Monthly Archives: December 2002

Computer Science 2 the Big O

CS1 was easy.  CS2 was easy until the midterm.  Then I had the realization that I was in trouble.  I bombed the midterm.  I was unprepared for the test.  Dr. Hasz pushed the attitude adjustment button for the whole class.  I was really set back getting 67/110.  I blew 2 of the 5 questions entirely.  My primary failure was caused by not keeping up with the book.  So when the first question asked:

Consider the language that the following grammar defines:
<S>=<L> | <D><S><S>   <L>=A|B   <D>=1|2

Write all three-character strings that are in this language
Write one string in this language that contains more than 3 characters

I had absolutely no idea what to do with this.  I should have read the section on grammars in the book since Dr. Hasz didn’t talk about it during lecture.

The other mistake I made was not paying attention as I rushed to complete the test.  The question:

Show the intermediate stack contents from infix to postfix for:
(a*b-c)/d+(e-f)

I failed to place the operands on the stack.

Dr. Hasz loved to give really hard tests.  No book, no Internet, just my brain, a pencil, and a pile of paper.  The same midterm also had us psuedocode a Binary Search algorithm and implementations of Stack and Queue ADT’s and a pile of other things.

I had to really knuckle down and by the second midterm I pulled out a 98/110 and finished the course with a B grade.

The BIG-O

Mathematical induction, recursion, and efficiency.  Does that algorithm operate on the order of n, log(n), n log(n), n2,or 2n.  How efficient is it?  What we learned is that really elegant recursive solutions to a problem often are really inefficient and that an iterative solution would be better, faster, less costly in terms of computational resources.  CS2 was only an introduction to  mathematical induction.  Dr. Hasz talked just enough about it to get us started looking at how efficient an algorithm is.

An algorithm requires time proportional to f(n) to run, this is its growth rate function.  Big O notation is the order of magnitude f(n) or O(f(n)).  If a problem of size n requires time directly proportional to n to solve then it is O(n).  If the problem requires time proportional to n2 then it is O(n2).

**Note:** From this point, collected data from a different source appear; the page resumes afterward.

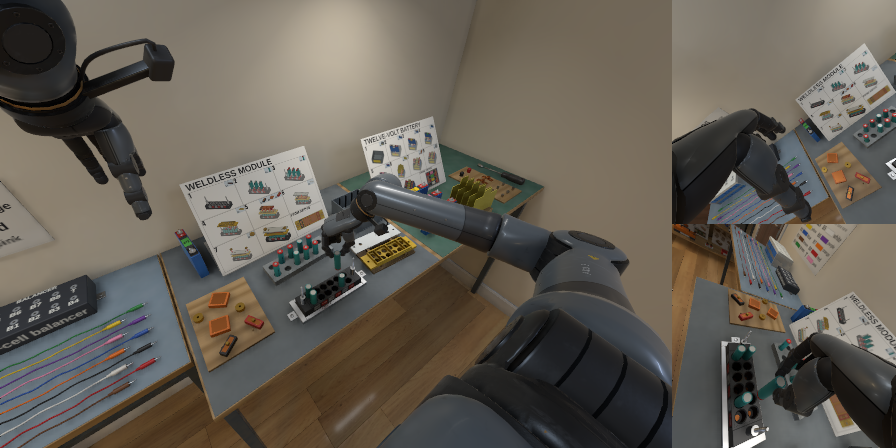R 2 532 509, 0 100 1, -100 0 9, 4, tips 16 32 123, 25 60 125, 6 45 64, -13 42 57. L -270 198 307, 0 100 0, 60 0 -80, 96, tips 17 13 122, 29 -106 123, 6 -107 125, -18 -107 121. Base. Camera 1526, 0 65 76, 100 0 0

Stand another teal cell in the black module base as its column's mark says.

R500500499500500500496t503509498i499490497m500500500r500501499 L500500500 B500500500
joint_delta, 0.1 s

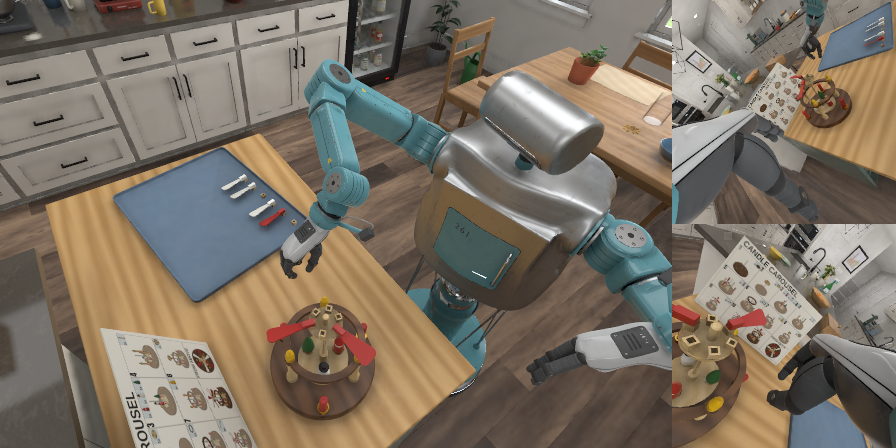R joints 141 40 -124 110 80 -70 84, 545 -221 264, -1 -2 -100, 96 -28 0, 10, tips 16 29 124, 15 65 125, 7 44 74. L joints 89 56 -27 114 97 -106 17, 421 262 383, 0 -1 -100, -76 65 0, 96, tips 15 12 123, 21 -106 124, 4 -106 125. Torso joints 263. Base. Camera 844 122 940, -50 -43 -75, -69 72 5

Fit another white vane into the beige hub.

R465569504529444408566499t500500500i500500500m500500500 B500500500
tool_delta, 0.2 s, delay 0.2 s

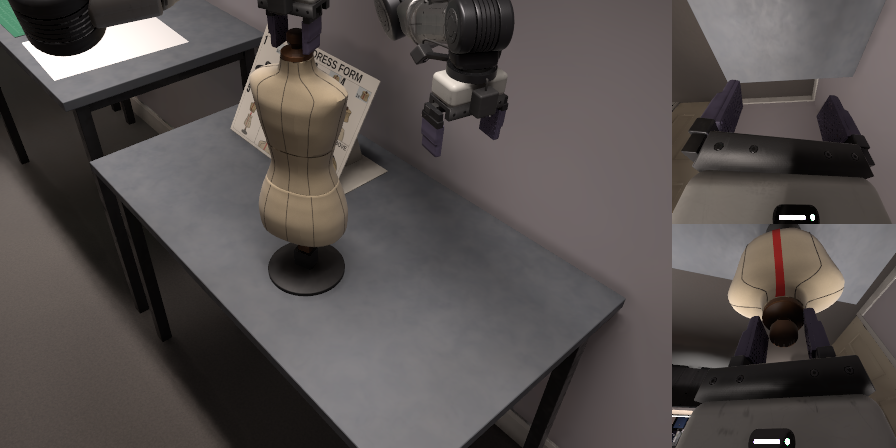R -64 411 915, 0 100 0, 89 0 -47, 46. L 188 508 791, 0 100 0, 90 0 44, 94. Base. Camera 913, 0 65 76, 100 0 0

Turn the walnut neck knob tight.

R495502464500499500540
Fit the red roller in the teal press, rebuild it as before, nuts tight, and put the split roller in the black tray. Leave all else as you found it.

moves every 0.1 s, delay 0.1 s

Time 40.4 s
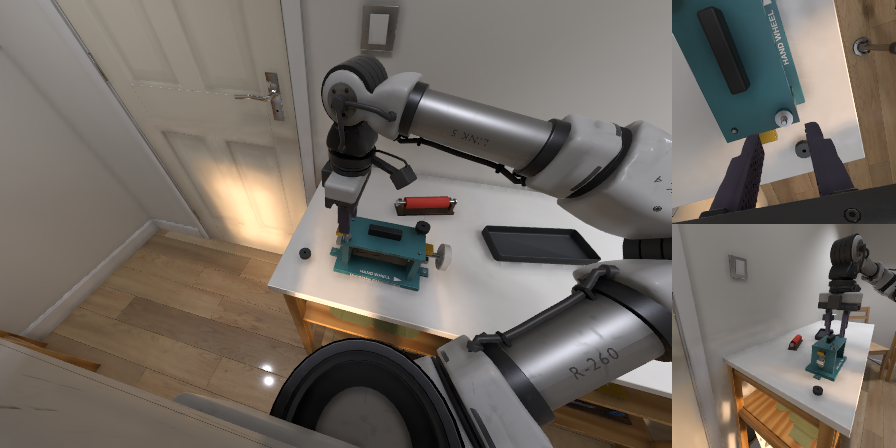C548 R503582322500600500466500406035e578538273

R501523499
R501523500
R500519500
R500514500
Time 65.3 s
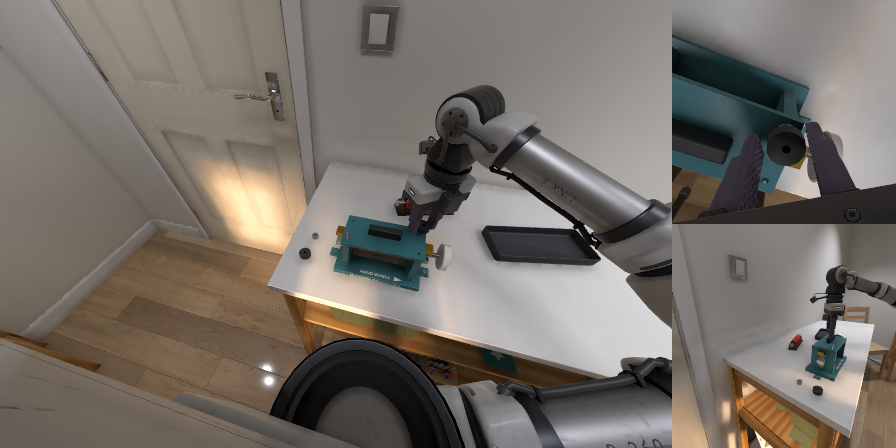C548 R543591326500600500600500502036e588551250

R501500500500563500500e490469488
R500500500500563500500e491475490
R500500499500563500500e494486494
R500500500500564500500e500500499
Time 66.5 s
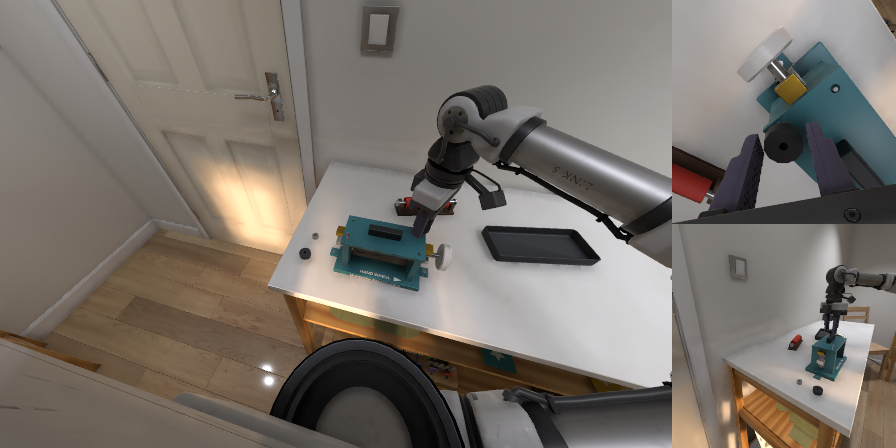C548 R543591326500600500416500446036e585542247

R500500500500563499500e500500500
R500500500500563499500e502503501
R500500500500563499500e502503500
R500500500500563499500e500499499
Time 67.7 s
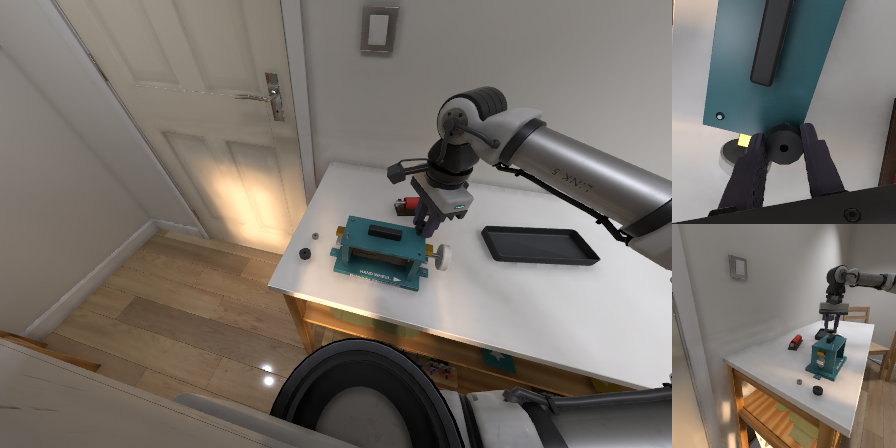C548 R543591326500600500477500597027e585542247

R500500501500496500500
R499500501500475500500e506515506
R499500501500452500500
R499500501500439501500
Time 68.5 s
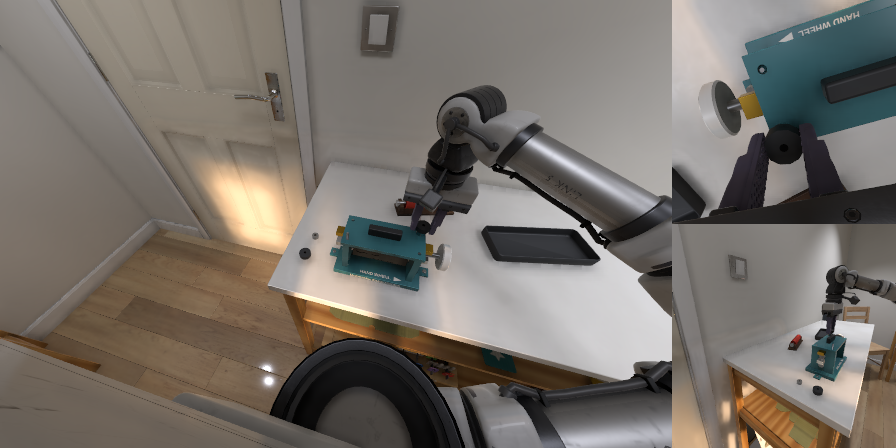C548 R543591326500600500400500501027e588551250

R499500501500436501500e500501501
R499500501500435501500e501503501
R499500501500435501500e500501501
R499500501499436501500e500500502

Using sorting algorithms we compared the time each algorithm took to sort primitive data types and comparable objects up to a million random datum.Sort Algorithm Times At the time I was running this on 233 MHz Pentium II computer using Java 1.4.  I had to guess the sorting time of a million objects as it would never complete on my slow machines.  I decided to rerun the program on a 2.5GHz Core i7 computer.  It handled the million object arrays nicely.Updated Sort Algorithm Times

The big takeaway that I got from this was that just because the algorithm is supposed to run a specific way it really does make a difference how the algorithm is written and what the data type is.  Comparable objects always ran slower than primitive data types.  Most of the sort algorithms have O(n2).  Radix is the one exception.  It doesn’t do comparisons and because of that the algorithm is O(n).  My graphs are on a logarithmic scale so the exponential growth isn’t obvious.  Here is the O(f(n)) for the sorts graphed on the same scale for comparison.BIG-O Times

The analysis of an algorithm’s efficiency really has to do with understanding where the costs are and that is language and machine specific.  Are you sorting based on references to an object or are you actually moving the object around in memory.  Java uses a reference to the object in memory.  As you re-order an array Java only moves the reference which is far less costly than moving the actual object in memory.  Setting that difference aside the first step in calculating big O is to count the move, exchange, and compare operations.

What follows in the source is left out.